There is also a range of skills and attributes associated with inventiveness. The US-based Lemelson Foundation, whose mission is “to support the next generation of inventors”, argues that young inventors need “to think critically, and identify real-world problems and possible solutions” as well as being able “to turn ideas into solutions”.[13] In a similar vein, earlier work commissioned by Nesta identified five attributes that underpin innovative behaviour in young people: creativity, self-efficacy, energy, risk-propensity and leadership.[14]

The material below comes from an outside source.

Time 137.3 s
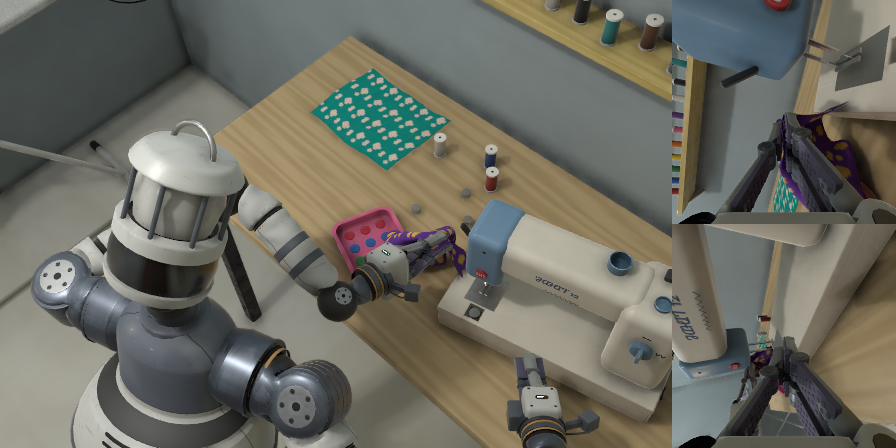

However, it’s not only personal characteristics that make a difference, but also factors in children’s environments. Inventors are likely to have had a better-than-average start in life: the ‘lost Einsteins’ study shows that children from families in the the top 20% of the income distribution are much more likely to become inventors, while a study of Finnish inventors finds that parents’ education levels are a significant driver of children’s rates of invention.[15] Family occupation plays a key role: children of inventors are nine times more likely to become inventors themselves as children whose parents are not inventors.[16]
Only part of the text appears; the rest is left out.